ALLEGRO launched P. putida as a flawless microbial cell factory useful in a number of relevant applications. In particular, the heavily re-factored strains became biological chassis of reference for genetic and metabolic (re-)programming of bacterial catalysts à la carte. These traits have been documented and summarized in a recent review article [Nikel et al. (2015) Nature Reviews Microbiology 12: 368-379]. Apart of the explicit biotechnological agenda of ALLEGRO, a central aspect emerged as a consequence of the implementation of the project, namely, the deconstruction/reconstruction of the component parts of a system as the ultimate proof of its understanding. Such situation echoes the celebrated remark by the 1965 Nobel Prize winner Richard Feynman "...what I cannot create, I do not understand". Very scarce examples concerning the experimental design and implementation of re-factored bacterial chasses existed before ALLEGRO. This is not unexpected, because the fine-tuning of core biological functions towards a desired phenotype (i.e. efficient managing of energy resources) often involves complexities which are not encountered in the optimization of a single gene or metabolic function. Moreover, the challenge afforded by ALLEGRO has been the emergence of a completely novel and re-factored version of P. putida and not a mere combination of individual gene deletions or replacements, thereby moving the field of Systems Biotechnology significantly forward, since no previous example of such a deep metabolic manipulation has been reported.

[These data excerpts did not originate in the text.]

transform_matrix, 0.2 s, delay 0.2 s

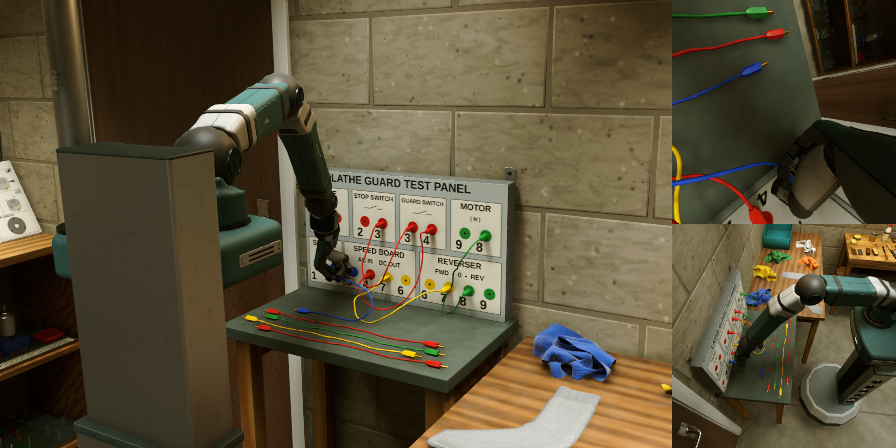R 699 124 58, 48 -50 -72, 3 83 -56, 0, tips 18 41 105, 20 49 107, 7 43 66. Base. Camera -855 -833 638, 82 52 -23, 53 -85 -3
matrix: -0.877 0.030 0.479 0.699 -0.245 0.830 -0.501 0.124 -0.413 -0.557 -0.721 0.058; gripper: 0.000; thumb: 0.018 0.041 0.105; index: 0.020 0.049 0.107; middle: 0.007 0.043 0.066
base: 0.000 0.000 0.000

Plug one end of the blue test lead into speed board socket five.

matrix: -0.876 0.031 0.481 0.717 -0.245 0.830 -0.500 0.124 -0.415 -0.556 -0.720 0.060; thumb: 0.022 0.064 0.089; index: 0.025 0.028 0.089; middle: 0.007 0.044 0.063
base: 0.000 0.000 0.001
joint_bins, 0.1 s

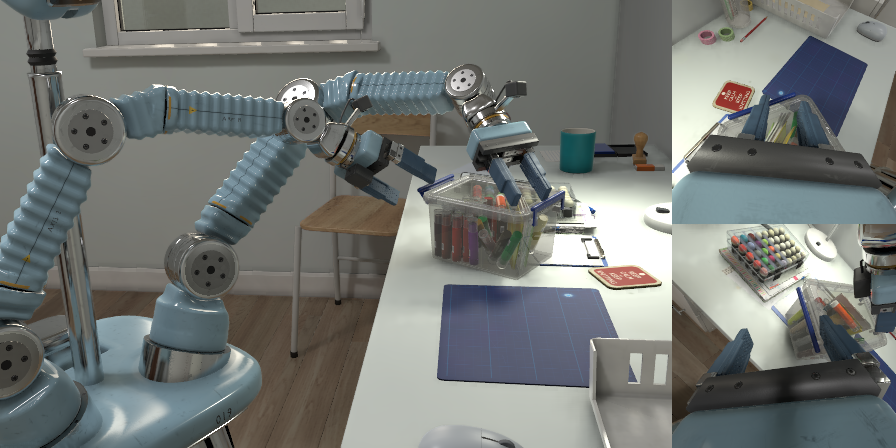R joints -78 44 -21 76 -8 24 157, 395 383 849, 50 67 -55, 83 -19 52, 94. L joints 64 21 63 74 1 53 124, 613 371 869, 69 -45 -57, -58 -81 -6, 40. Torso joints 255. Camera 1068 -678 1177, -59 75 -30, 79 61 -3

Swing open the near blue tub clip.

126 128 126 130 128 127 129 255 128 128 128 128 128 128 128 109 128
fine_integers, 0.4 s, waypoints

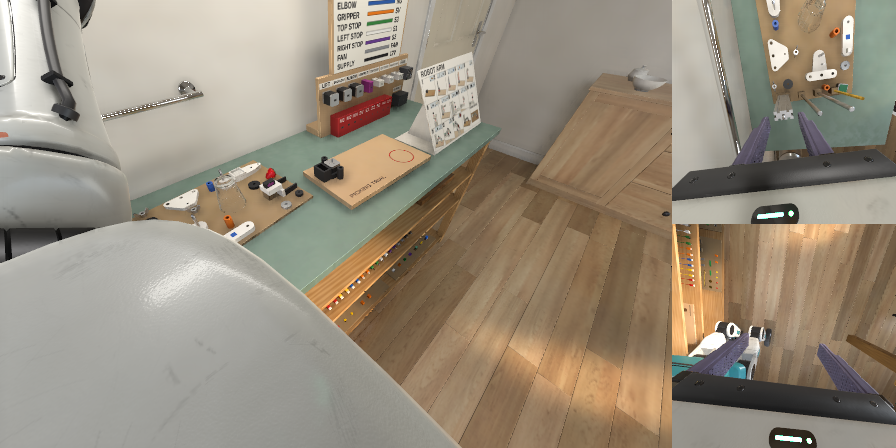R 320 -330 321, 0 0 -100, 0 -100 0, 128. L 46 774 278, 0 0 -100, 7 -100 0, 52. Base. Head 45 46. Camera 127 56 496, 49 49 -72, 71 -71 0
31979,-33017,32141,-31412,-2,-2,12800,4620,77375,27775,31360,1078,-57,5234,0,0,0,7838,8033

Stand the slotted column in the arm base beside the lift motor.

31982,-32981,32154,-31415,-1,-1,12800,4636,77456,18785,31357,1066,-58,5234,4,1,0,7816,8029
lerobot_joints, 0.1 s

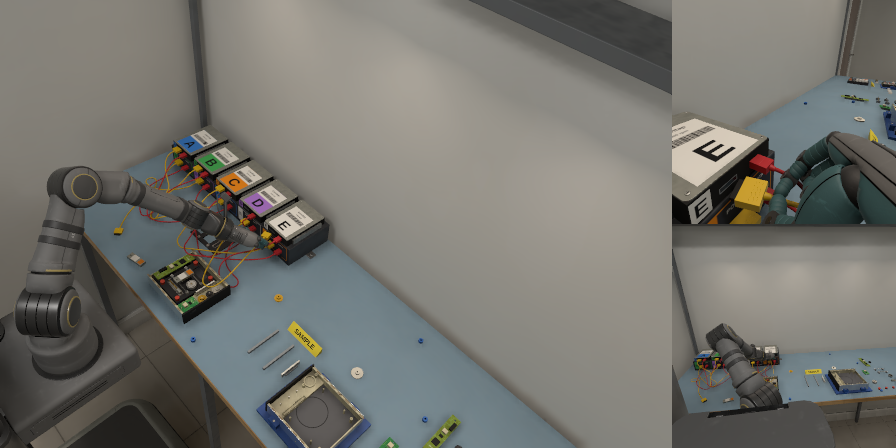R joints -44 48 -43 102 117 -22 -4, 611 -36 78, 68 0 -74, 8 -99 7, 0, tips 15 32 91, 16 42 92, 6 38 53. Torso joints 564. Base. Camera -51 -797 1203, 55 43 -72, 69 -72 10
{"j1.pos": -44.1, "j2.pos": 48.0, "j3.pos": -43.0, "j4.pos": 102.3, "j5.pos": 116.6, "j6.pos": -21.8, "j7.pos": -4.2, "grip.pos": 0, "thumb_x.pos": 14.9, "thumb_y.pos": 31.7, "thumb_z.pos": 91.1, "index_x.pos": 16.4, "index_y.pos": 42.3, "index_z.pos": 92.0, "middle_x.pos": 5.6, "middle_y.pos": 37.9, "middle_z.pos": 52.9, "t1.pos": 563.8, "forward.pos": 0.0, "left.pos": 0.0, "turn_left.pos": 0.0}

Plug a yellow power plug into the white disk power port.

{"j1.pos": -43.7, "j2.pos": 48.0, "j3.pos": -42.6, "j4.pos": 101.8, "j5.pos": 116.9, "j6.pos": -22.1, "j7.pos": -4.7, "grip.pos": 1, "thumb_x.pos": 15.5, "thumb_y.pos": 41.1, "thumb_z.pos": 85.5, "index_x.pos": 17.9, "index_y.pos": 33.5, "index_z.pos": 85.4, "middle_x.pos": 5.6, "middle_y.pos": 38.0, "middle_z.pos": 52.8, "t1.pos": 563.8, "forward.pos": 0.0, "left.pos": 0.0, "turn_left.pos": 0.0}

Globally, the results from this project have a clear impact on a society demand which has been formulated in various European documents, particularly, the increasingly urgent need to undertake new and innovative White Biotechnology approaches in order to better preserve natural resources and biodiversity of natural ecosystems - a most relevant aspect in our World nowadays, in which volatile oil-pricing policies call for alternative catalysis processes. On the other hand, owing to their intrinsic general applicability (as they are based on first principles), the concepts developed and insights gained in ALLEGRO, particularly in regards of cellular reprogramming, will open up new avenues and possibilities in other significant areas of application such as the production of high-added value compounds in the field of Industrial Biotechnology. It is expected that the framework developed in ALLEGRO will significantly contribute to merge Synthetic Biology principles with Systems Biology setups for the sake of applications both in White Biotechnology and Industrial Biocatalysis. The widely recognized European Union scientific excellence in the area of Environmental Microbiology has been potentiated by undertaking this project, that joined a highly qualified and motivated young researcher, well versed in the Metabolic Engineering field, with an innovative and world's leading group that exploits Systems and Synthetic Biology approaches to face biotechnological applications of environmental bacteria.